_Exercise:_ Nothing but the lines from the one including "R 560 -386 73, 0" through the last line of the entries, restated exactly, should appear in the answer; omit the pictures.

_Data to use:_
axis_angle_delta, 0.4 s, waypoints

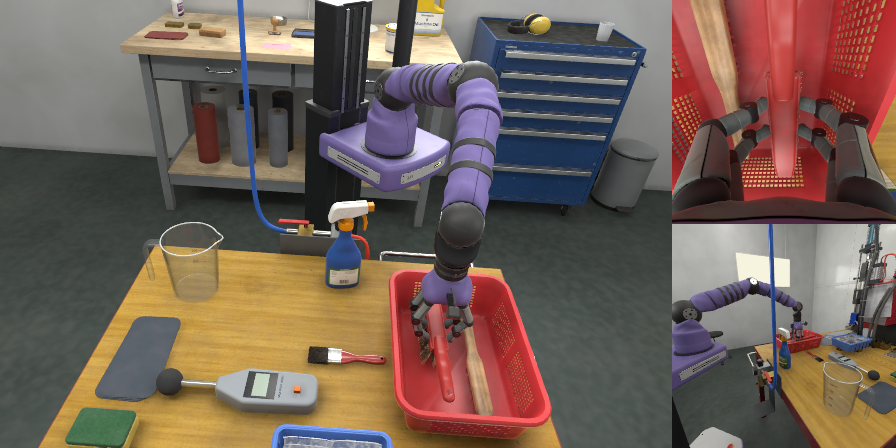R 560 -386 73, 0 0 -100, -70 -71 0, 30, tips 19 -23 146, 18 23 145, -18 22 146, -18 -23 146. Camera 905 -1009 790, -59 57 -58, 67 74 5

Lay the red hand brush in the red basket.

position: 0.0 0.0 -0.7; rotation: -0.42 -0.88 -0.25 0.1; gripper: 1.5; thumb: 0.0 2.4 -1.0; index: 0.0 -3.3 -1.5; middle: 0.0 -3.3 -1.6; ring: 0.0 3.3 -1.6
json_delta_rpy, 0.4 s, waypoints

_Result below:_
R 560 -386 73, 0 0 -100, -70 -71 0, 30, tips 19 -23 146, 18 23 145, -18 22 146, -18 -23 146. Camera 905 -1009 790, -59 57 -58, 67 74 5

Lay the red hand brush in the red basket.

position: 0.0 0.0 -0.7; rotation: -0.42 -0.88 -0.25 0.1; gripper: 1.5; thumb: 0.0 2.4 -1.0; index: 0.0 -3.3 -1.5; middle: 0.0 -3.3 -1.6; ring: 0.0 3.3 -1.6
json_delta_rpy, 0.4 s, waypoints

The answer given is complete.